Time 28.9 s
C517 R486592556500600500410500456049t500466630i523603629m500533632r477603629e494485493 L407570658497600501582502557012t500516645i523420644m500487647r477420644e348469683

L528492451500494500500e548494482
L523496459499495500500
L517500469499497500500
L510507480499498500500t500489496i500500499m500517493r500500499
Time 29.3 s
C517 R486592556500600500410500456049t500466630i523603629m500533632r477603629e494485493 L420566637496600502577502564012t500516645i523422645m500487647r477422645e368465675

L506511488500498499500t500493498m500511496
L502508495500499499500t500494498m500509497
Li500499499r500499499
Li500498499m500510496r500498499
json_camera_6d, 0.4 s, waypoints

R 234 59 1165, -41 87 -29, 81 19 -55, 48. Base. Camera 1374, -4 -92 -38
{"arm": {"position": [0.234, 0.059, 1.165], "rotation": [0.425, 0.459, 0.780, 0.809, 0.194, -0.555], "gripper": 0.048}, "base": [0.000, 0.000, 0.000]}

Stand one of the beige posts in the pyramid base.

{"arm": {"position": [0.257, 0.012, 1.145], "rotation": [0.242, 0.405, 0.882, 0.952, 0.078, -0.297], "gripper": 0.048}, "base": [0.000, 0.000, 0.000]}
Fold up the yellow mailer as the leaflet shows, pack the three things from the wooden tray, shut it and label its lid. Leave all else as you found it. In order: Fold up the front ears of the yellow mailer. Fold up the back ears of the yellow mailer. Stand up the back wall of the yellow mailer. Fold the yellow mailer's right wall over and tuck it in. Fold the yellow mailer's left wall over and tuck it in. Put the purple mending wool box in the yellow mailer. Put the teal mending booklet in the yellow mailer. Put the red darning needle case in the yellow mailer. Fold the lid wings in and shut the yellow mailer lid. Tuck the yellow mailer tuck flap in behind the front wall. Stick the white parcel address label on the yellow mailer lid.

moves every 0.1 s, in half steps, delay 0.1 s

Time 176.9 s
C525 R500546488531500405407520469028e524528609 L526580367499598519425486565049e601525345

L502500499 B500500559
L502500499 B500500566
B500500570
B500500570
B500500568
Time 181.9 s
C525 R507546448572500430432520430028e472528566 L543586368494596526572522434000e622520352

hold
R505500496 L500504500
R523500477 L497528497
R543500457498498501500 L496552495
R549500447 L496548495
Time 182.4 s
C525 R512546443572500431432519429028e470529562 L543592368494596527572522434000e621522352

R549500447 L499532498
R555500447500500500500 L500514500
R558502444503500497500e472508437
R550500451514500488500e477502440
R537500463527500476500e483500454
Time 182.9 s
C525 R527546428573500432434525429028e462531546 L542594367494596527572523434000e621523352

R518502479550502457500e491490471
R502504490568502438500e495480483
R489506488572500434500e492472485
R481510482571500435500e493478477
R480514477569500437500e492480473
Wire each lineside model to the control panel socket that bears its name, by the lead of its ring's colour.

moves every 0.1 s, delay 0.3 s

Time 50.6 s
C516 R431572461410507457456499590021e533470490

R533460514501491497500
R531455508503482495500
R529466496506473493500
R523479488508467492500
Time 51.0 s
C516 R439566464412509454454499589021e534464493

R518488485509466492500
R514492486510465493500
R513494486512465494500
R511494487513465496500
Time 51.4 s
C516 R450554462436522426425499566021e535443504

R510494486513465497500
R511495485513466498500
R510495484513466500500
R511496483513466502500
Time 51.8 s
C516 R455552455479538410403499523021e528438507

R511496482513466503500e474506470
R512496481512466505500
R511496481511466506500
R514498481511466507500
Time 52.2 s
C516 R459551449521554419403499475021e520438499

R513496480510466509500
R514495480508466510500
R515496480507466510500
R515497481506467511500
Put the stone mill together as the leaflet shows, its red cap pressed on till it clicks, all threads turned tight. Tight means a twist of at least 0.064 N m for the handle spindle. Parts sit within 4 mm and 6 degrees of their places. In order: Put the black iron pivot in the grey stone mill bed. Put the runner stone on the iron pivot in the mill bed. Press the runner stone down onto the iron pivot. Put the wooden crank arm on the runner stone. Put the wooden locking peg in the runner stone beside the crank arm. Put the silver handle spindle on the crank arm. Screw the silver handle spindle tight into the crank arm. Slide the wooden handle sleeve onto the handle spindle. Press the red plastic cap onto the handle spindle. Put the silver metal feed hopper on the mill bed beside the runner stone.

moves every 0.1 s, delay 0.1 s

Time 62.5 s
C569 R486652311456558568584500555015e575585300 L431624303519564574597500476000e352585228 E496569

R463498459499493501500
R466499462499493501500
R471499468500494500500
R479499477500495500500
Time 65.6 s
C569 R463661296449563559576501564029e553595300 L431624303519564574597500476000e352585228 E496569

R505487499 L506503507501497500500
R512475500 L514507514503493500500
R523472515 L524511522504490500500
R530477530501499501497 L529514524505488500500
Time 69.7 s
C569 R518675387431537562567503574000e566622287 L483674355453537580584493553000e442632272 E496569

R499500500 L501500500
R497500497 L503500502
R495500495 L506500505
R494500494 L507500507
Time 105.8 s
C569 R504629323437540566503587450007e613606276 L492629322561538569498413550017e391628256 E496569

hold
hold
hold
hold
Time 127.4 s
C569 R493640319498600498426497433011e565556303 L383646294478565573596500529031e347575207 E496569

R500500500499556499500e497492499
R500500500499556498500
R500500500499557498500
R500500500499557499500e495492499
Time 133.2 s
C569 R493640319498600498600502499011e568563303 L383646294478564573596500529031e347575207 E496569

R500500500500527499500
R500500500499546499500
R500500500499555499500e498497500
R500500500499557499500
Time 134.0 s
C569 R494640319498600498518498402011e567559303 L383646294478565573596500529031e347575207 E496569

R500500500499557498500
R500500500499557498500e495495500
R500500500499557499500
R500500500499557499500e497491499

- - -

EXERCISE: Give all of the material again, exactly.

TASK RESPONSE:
Time 28.9 s
C517 R486592556500600500410500456049t500466630i523603629m500533632r477603629e494485493 L407570658497600501582502557012t500516645i523420644m500487647r477420644e348469683

L528492451500494500500e548494482
L523496459499495500500
L517500469499497500500
L510507480499498500500t500489496i500500499m500517493r500500499
Time 29.3 s
C517 R486592556500600500410500456049t500466630i523603629m500533632r477603629e494485493 L420566637496600502577502564012t500516645i523422645m500487647r477422645e368465675

L506511488500498499500t500493498m500511496
L502508495500499499500t500494498m500509497
Li500499499r500499499
Li500498499m500510496r500498499
json_camera_6d, 0.4 s, waypoints

R 234 59 1165, -41 87 -29, 81 19 -55, 48. Base. Camera 1374, -4 -92 -38
{"arm": {"position": [0.234, 0.059, 1.165], "rotation": [0.425, 0.459, 0.780, 0.809, 0.194, -0.555], "gripper": 0.048}, "base": [0.000, 0.000, 0.000]}

Stand one of the beige posts in the pyramid base.

{"arm": {"position": [0.257, 0.012, 1.145], "rotation": [0.242, 0.405, 0.882, 0.952, 0.078, -0.297], "gripper": 0.048}, "base": [0.000, 0.000, 0.000]}
Fold up the yellow mailer as the leaflet shows, pack the three things from the wooden tray, shut it and label its lid. Leave all else as you found it. In order: Fold up the front ears of the yellow mailer. Fold up the back ears of the yellow mailer. Stand up the back wall of the yellow mailer. Fold the yellow mailer's right wall over and tuck it in. Fold the yellow mailer's left wall over and tuck it in. Put the purple mending wool box in the yellow mailer. Put the teal mending booklet in the yellow mailer. Put the red darning needle case in the yellow mailer. Fold the lid wings in and shut the yellow mailer lid. Tuck the yellow mailer tuck flap in behind the front wall. Stick the white parcel address label on the yellow mailer lid.

moves every 0.1 s, in half steps, delay 0.1 s

Time 176.9 s
C525 R500546488531500405407520469028e524528609 L526580367499598519425486565049e601525345

L502500499 B500500559
L502500499 B500500566
B500500570
B500500570
B500500568
Time 181.9 s
C525 R507546448572500430432520430028e472528566 L543586368494596526572522434000e622520352

hold
R505500496 L500504500
R523500477 L497528497
R543500457498498501500 L496552495
R549500447 L496548495
Time 182.4 s
C525 R512546443572500431432519429028e470529562 L543592368494596527572522434000e621522352

R549500447 L499532498
R555500447500500500500 L500514500
R558502444503500497500e472508437
R550500451514500488500e477502440
R537500463527500476500e483500454
Time 182.9 s
C525 R527546428573500432434525429028e462531546 L542594367494596527572523434000e621523352

R518502479550502457500e491490471
R502504490568502438500e495480483
R489506488572500434500e492472485
R481510482571500435500e493478477
R480514477569500437500e492480473
Wire each lineside model to the control panel socket that bears its name, by the lead of its ring's colour.

moves every 0.1 s, delay 0.3 s

Time 50.6 s
C516 R431572461410507457456499590021e533470490

R533460514501491497500
R531455508503482495500
R529466496506473493500
R523479488508467492500
Time 51.0 s
C516 R439566464412509454454499589021e534464493

R518488485509466492500
R514492486510465493500
R513494486512465494500
R511494487513465496500
Time 51.4 s
C516 R450554462436522426425499566021e535443504

R510494486513465497500
R511495485513466498500
R510495484513466500500
R511496483513466502500
Time 51.8 s
C516 R455552455479538410403499523021e528438507

R511496482513466503500e474506470
R512496481512466505500
R511496481511466506500
R514498481511466507500
Time 52.2 s
C516 R459551449521554419403499475021e520438499

R513496480510466509500
R514495480508466510500
R515496480507466510500
R515497481506467511500
Put the stone mill together as the leaflet shows, its red cap pressed on till it clicks, all threads turned tight. Tight means a twist of at least 0.064 N m for the handle spindle. Parts sit within 4 mm and 6 degrees of their places. In order: Put the black iron pivot in the grey stone mill bed. Put the runner stone on the iron pivot in the mill bed. Press the runner stone down onto the iron pivot. Put the wooden crank arm on the runner stone. Put the wooden locking peg in the runner stone beside the crank arm. Put the silver handle spindle on the crank arm. Screw the silver handle spindle tight into the crank arm. Slide the wooden handle sleeve onto the handle spindle. Press the red plastic cap onto the handle spindle. Put the silver metal feed hopper on the mill bed beside the runner stone.

moves every 0.1 s, delay 0.1 s

Time 62.5 s
C569 R486652311456558568584500555015e575585300 L431624303519564574597500476000e352585228 E496569

R463498459499493501500
R466499462499493501500
R471499468500494500500
R479499477500495500500
Time 65.6 s
C569 R463661296449563559576501564029e553595300 L431624303519564574597500476000e352585228 E496569

R505487499 L506503507501497500500
R512475500 L514507514503493500500
R523472515 L524511522504490500500
R530477530501499501497 L529514524505488500500
Time 69.7 s
C569 R518675387431537562567503574000e566622287 L483674355453537580584493553000e442632272 E496569

R499500500 L501500500
R497500497 L503500502
R495500495 L506500505
R494500494 L507500507
Time 105.8 s
C569 R504629323437540566503587450007e613606276 L492629322561538569498413550017e391628256 E496569

hold
hold
hold
hold
Time 127.4 s
C569 R493640319498600498426497433011e565556303 L383646294478565573596500529031e347575207 E496569

R500500500499556499500e497492499
R500500500499556498500
R500500500499557498500
R500500500499557499500e495492499
Time 133.2 s
C569 R493640319498600498600502499011e568563303 L383646294478564573596500529031e347575207 E496569

R500500500500527499500
R500500500499546499500
R500500500499555499500e498497500
R500500500499557499500
Time 134.0 s
C569 R494640319498600498518498402011e567559303 L383646294478565573596500529031e347575207 E496569

R500500500499557498500
R500500500499557498500e495495500
R500500500499557499500
R500500500499557499500e497491499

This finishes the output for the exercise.